Ginkgo (Ginkgo biloba) leaf standardized extract is used to improve memory and learning. Meta-analyses evaluating ginkgo in people with Alzheimer's disease or schizophrenia have been published. According to the authors, there are no meta-analyses in healthy individuals; only qualitative reviews with varying conclusions. [Note: However, a systematic review of 16 clinical trials in normal, healthy adults taking ginkgo extract was published in the American Botanical Council's peer-reviewed journal, HerbalGram, in 2005 and 13 of these trials showed positive conclusions for memory enhancement, speed of processing abilities, time for mental functions, etc.1] Hence, the purpose of this study was to conduct a meta-analysis of the cognitive-enhancing properties of ginkgo in healthy individuals.

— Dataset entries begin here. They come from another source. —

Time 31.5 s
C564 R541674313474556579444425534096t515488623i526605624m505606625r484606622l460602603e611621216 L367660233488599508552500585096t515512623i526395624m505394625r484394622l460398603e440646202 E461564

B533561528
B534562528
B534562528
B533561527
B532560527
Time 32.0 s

Scopus, Medline, and Google Scholar were searched from inception through March 2012 with the keywords Ginkgo biloba, cogniti*, and neuropsych*. Included studies measured memory, executive function, or attention in humans; had a double-blind, randomized, controlled design; explained the dosing regimen and testing structure; and presented appropriate data to derive effect scores. Only chronic effects were included in the meta-analysis. The extract/formulation of the ginkgo used in each study was recorded but was not a defining criterion.

Data from the included clinical trials were subjected to various statistical computations and a meta-analysis was conducted on the extracted data.

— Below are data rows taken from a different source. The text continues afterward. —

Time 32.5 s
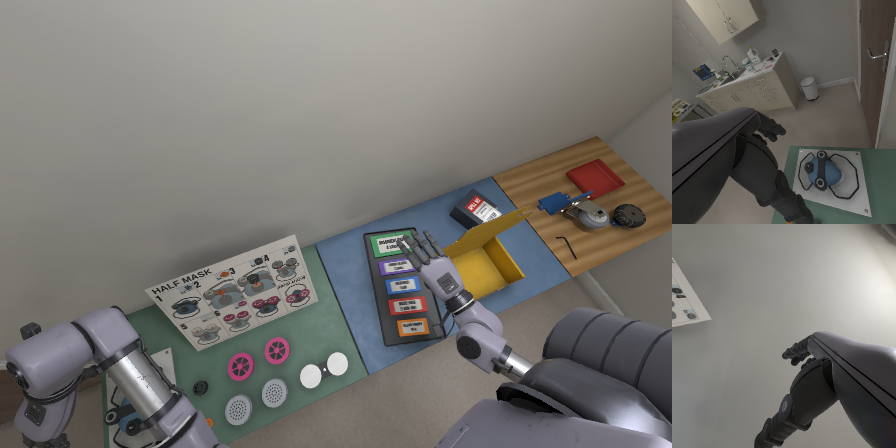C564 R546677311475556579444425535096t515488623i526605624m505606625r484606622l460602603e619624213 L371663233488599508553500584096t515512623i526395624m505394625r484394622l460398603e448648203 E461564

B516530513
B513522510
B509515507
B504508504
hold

A total of 1121 studies that met the search criteria were identified, and 10 clinical trials containing 13 datasets were used in the analysis. In the analysis of memory, executive function, and attention, the weighted mean effect size was close to 0, and the differences between the ginkgo and control groups were not significant. There was no evidence of publication bias. Effect size was not significantly related to age, time period of the trial, daily dose, total dose over the course of the trial, total sample size, or ginkgo formulation. Two of the most clinically tested brands of ginkgo extract were used in most of the studies: EGb 761® (Dr. Willmar Schwabe GmbH & Co. KG; Karlsruhe, Germany) and LI 1370 (Lichtwer Pharma AG; Berlin, Germany).

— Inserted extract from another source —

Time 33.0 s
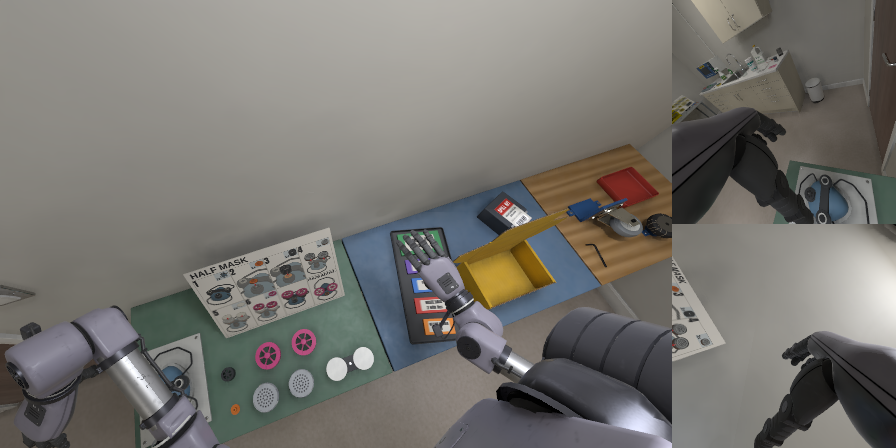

The authors conclude that ginkgo has no significant impact on memory, executive function, or attention in healthy subjects. The authors point out that meta-analyses increase the power to detect small differences, even when the individual study sample sizes are small or if they contain nonsignificant findings. Studies with a small sample size may be underpowered to detect statistical differences, and nonsignificant findings may result. Combining all of the data into a meta-analysis is like having a huge study that is adequately powered to detect small or large statistical differences between treatments. If a meta-analysis were conducted properly (i.e., the combined data need to be from studies of a similar design), then the conclusions would be considered authoritative. This study was statistically robust; however, the authors combined data from 4 different ginkgo formulations, 4 different doses, and 6 different treatment durations, so the conclusions are not authoritative. Unfortunately, there are not enough studies that have a similar design to do an authoritative meta-analysis.